Peter, if I may anticipate the responses of our PCT guru and vice-gurus, they
will say that the outputs are NOT selected; instead, perceptual control
systems are modified or constructed so as to bring the relevant perceptual
variables to their reference levels, if possible. Yet such control systems,
once brought into being, usually exhibit only a limited set of behavioral
responses. I agree with you that it needs to be shown "exactly how the error
signal accomplishes this proper selection of behavior." One suggestion
offered by Bill Powers is that parameters, connections, etc. are scrambled at
random until a workable "solution" is found (i.e., system that achieves
control), but systematic strategies are also possible.

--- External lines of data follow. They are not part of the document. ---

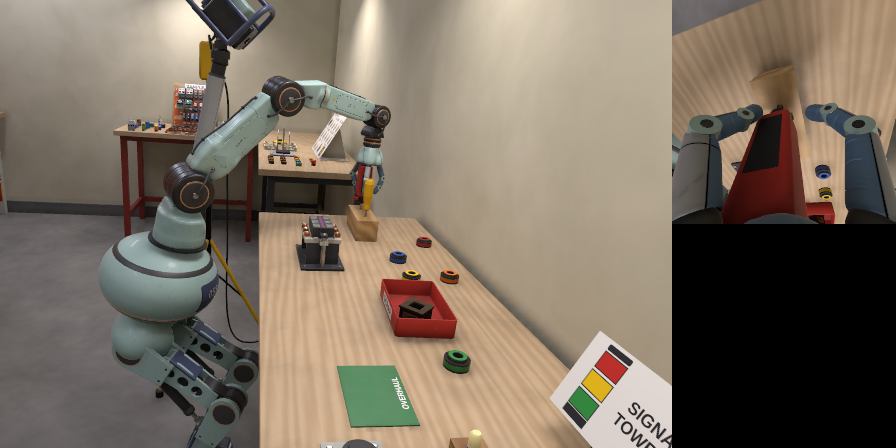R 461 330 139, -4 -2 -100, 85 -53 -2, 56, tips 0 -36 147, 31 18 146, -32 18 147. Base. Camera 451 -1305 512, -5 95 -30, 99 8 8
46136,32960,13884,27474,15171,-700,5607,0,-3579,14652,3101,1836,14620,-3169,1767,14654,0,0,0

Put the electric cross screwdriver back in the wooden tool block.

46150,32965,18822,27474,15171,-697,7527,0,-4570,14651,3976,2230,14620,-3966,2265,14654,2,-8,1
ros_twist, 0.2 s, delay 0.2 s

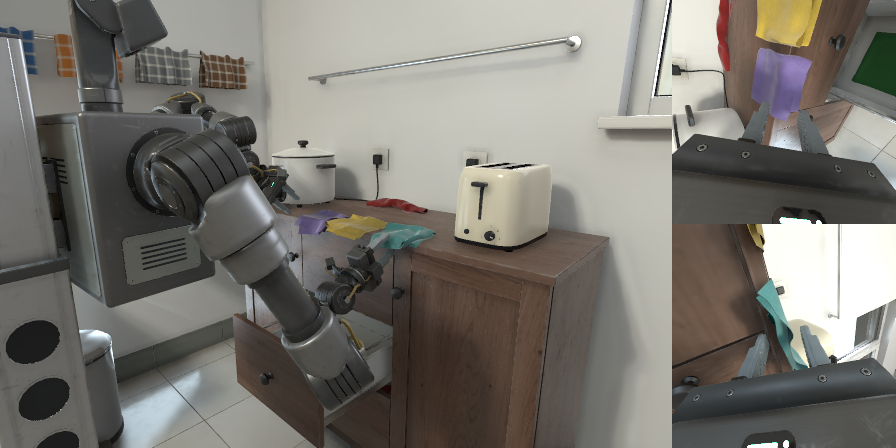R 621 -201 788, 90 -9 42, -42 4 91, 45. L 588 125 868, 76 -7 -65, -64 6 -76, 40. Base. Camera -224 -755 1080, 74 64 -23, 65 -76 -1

The behavior one observes as the organism searches for a solution are, of
course, all produced by perceptual control systems and thus have a potentially
discoverable "goal-orientedness" about them. I was hoping we could all come
to some agreement on what to call these "acts," so that we could then address
the question you raise, which is how do particular "acts" end up as consistent
aspects of the behavioral outputs that serve to bring a given perceptual
variable under control? How does it come to be, for example, that when
pushing against a rod jutting up at a right angle from the floor, one cat
always does it by rubbing against the rod with its left flank, whereas another
cat pushes the rod with its nose? Both "solutions" push the rod enough to
release the door and let the cat out.

Bill's view is, I think, that the higher-level "reorganizing" system, which
becomes active when certain "intrinsic" variables are not being well-
controlled, randomly varies the reference levels [and perhaps other
parameters] of lower-level systems to bring about orderly sequences of goal-
directed behaviors; those that "function," (bring the perceptual variable
under control) cause reorganization to cease, leaving the current parameters
of those lower-level systems in place.

This theory reminds me of Guthrie's idea that the last behavior to occur in
the puzzle-box prior to a change in the cat's situation (e.g., release from
the box) remains "selected." [Guthrie believed that reinforcers did NOT
"strengthen behaviors," but rather, served to change the situation and thus
freeze the current behavior into place.]

With you, I am concerned about the details of the envisioned process. Because
a single episode (push rod, walk out of box) is not likely to restore any
"intrinsic" variables to their reference levels, reorganization should, it
seems to me, continue. Why should this act now become more likely to be
observed, yet not occur immediately after the cat has been replaced in the
box? If reorganization is only partial at this point, what keeps the
reorganization system from reorganizing this partial solution away (via random
changes in lower-level system parameters)? If reorganization is complete, why
does the cat do all those useless things on the next trial prior to executing
the correct act once again? Can "reorganization" take place when an
"intrinsic" variable is not disturbed?

My feeling is that there may be many process by which control systems are
constructed and optimized, the proposed reorganization mechanism being one
possibility. My earlier question (as yet unanswered) about how I am able to
quickly compensate for changes in the environmental feedback function (I used
reversal as an example) was directed toward exploring this issue.